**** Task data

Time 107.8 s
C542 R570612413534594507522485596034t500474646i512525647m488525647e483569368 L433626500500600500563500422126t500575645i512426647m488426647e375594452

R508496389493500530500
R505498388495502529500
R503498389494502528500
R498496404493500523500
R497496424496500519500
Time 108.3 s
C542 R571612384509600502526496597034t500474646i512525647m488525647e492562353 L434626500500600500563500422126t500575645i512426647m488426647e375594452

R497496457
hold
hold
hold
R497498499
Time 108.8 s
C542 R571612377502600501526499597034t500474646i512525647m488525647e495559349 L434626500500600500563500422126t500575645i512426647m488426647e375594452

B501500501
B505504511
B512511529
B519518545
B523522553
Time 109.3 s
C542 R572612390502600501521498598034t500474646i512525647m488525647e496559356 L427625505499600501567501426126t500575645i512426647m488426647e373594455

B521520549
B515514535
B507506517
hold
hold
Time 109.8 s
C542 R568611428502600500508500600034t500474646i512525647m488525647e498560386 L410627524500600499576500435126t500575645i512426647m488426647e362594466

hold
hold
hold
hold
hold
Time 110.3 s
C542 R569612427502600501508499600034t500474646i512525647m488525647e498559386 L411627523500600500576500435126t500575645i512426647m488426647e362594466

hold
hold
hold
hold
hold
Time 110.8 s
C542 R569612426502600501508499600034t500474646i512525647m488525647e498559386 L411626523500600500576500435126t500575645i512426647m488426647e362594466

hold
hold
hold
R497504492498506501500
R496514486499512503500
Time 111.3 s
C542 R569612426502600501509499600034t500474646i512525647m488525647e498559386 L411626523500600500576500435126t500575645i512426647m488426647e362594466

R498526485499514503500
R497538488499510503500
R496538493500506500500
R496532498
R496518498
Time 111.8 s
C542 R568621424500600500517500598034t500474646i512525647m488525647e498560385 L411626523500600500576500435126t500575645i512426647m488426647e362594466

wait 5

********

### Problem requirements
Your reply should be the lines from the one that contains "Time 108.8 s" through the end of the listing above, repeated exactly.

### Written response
Time 108.8 s
C542 R571612377502600501526499597034t500474646i512525647m488525647e495559349 L434626500500600500563500422126t500575645i512426647m488426647e375594452

B501500501
B505504511
B512511529
B519518545
B523522553
Time 109.3 s
C542 R572612390502600501521498598034t500474646i512525647m488525647e496559356 L427625505499600501567501426126t500575645i512426647m488426647e373594455

B521520549
B515514535
B507506517
hold
hold
Time 109.8 s
C542 R568611428502600500508500600034t500474646i512525647m488525647e498560386 L410627524500600499576500435126t500575645i512426647m488426647e362594466

hold
hold
hold
hold
hold
Time 110.3 s
C542 R569612427502600501508499600034t500474646i512525647m488525647e498559386 L411627523500600500576500435126t500575645i512426647m488426647e362594466

hold
hold
hold
hold
hold
Time 110.8 s
C542 R569612426502600501508499600034t500474646i512525647m488525647e498559386 L411626523500600500576500435126t500575645i512426647m488426647e362594466

hold
hold
hold
R497504492498506501500
R496514486499512503500
Time 111.3 s
C542 R569612426502600501509499600034t500474646i512525647m488525647e498559386 L411626523500600500576500435126t500575645i512426647m488426647e362594466

R498526485499514503500
R497538488499510503500
R496538493500506500500
R496532498
R496518498
Time 111.8 s
C542 R568621424500600500517500598034t500474646i512525647m488525647e498560385 L411626523500600500576500435126t500575645i512426647m488426647e362594466

wait 5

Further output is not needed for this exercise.